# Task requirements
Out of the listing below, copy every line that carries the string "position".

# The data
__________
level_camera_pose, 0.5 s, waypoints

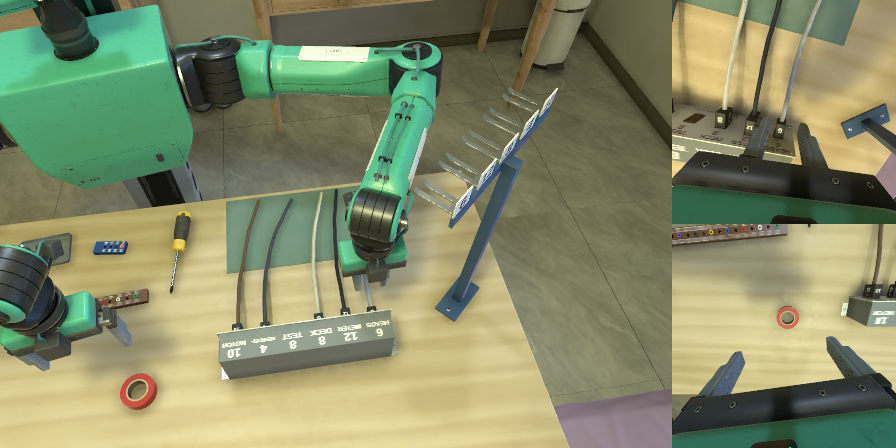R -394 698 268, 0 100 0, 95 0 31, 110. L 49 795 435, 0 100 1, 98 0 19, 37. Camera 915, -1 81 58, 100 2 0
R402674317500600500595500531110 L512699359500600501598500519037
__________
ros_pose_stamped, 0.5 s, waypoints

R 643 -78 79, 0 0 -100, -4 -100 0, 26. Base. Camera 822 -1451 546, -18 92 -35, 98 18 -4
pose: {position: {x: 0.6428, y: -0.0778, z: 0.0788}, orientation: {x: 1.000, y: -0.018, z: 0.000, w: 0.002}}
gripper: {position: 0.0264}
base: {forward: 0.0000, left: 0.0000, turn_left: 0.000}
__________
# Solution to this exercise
pose: {position: {x: 0.6428, y: -0.0778, z: 0.0788}, orientation: {x: 1.000, y: -0.018, z: 0.000, w: 0.002}}
gripper: {position: 0.0264}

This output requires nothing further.